When oligopoly firms in a certain market decide what quantity to produce and what price to charge, they face a temptation to act as if they were a monopoly. By acting together, oligopolistic firms can hold down industry output, charge a higher price, and divide up the profit among themselves. When firms act together in this way to reduce output and keep prices high, it is called collusion    . A group of firms that have a formal agreement to collude to produce the monopoly output and sell at the monopoly price is called a cartel    . See the following Clear It Up feature for a more in-depth analysis of the difference between the two.

Collusion versus cartels: how can i tell which is which?

In the United States, as well as many other countries, it is illegal for firms to collude since collusion is anti-competitive behavior, which is a violation of antitrust law. Both the Antitrust Division of the Justice Department and the Federal Trade Commission have responsibilities for preventing collusion in the United States.

The problem of enforcement is finding hard evidence of collusion. Cartels are formal agreements to collude. Because cartel agreements provide evidence of collusion, they are rare in the United States. Instead, most collusion is tacit, where firms implicitly reach an understanding that competition is bad for profits.

The desire of businesses to avoid competing so that they can instead raise the prices that they charge and earn higher profits has been well understood by economists. Adam Smith wrote in Wealth of Nations in 1776: “People of the same trade seldom meet together, even for merriment and diversion, but the conversation ends in a conspiracy against the public, or in some contrivance to raise prices.”

Even when oligopolists recognize that they would benefit as a group by acting like a monopoly, each individual oligopoly faces a private temptation to produce just a slightly higher quantity and earn slightly higher profit—while still counting on the other oligopolists to hold down their production and keep prices high.
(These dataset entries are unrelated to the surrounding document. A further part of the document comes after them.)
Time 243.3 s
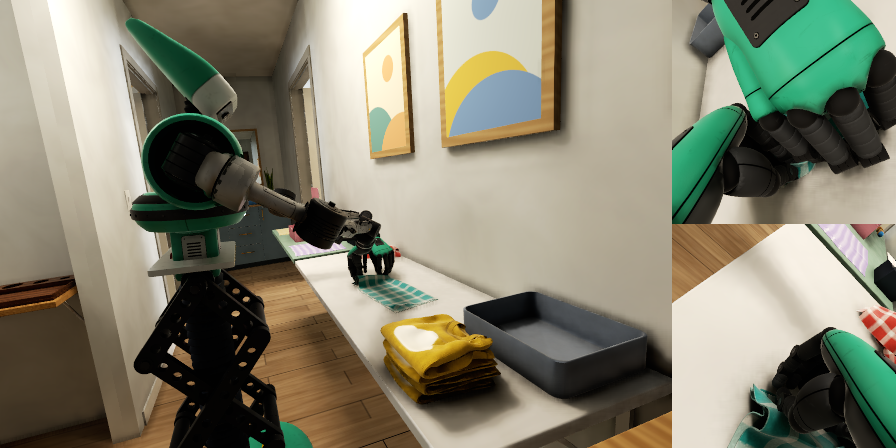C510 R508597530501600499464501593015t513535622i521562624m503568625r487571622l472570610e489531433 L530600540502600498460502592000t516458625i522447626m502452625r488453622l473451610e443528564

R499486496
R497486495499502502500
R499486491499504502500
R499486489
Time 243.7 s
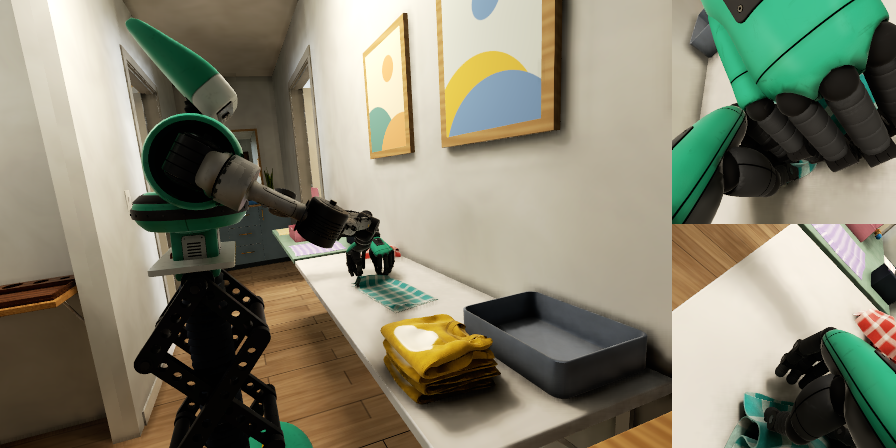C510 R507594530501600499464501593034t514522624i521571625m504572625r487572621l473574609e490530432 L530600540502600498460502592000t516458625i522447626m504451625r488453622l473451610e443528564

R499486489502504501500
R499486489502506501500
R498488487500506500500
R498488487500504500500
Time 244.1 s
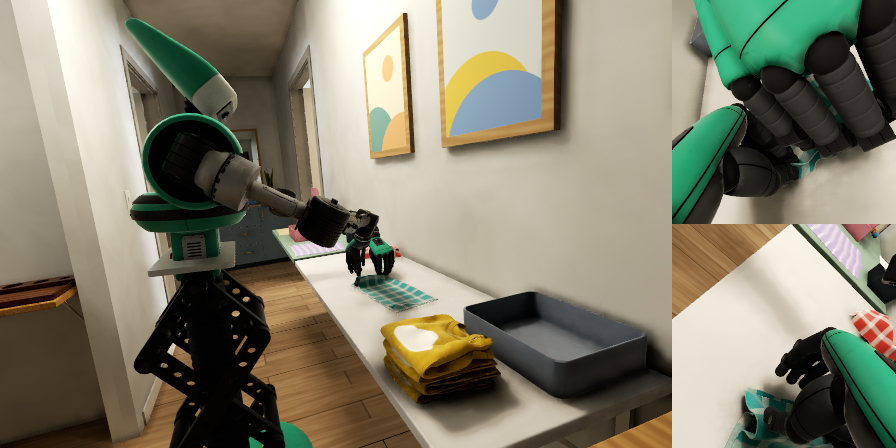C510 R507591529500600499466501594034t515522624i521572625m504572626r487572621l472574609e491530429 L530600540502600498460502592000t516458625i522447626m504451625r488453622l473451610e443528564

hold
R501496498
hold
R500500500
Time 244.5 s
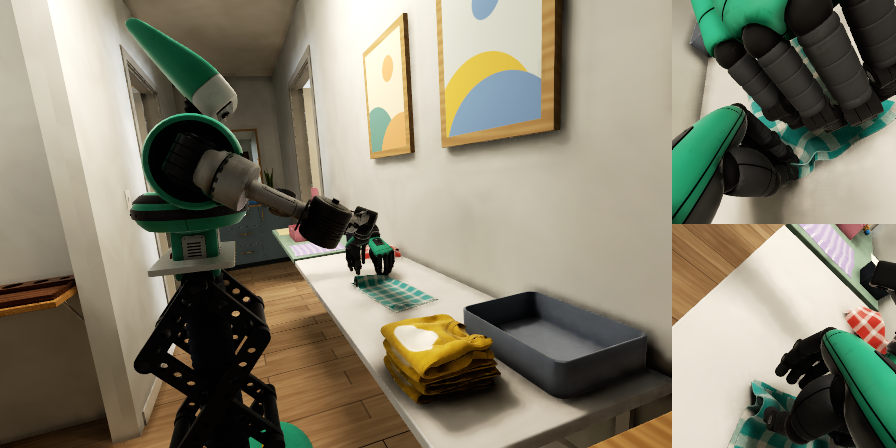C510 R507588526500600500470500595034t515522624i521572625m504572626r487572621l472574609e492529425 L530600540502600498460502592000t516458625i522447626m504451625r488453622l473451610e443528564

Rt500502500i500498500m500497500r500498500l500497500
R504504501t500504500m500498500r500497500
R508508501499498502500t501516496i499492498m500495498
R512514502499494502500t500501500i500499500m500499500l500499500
If at least some oligopolists give in to this temptation and start producing more, then the market price will fall. Indeed, a small handful of oligopoly firms may end up competing so fiercely that they all end up earning zero economic profits—as if they were perfect competitors.

The prisoner’s dilemma

Because of the complexity of oligopoly, which is the result of mutual interdependence among firms, there is no single, generally-accepted theory of how oligopolies behave, in the same way that we have theories for all the other market structures. Instead, economists use game theory    , a branch of mathematics that analyzes situations in which players must make decisions and then receive payoffs based on what other players decide to do. Game theory has found widespread applications in the social sciences, as well as in business, law, and military strategy.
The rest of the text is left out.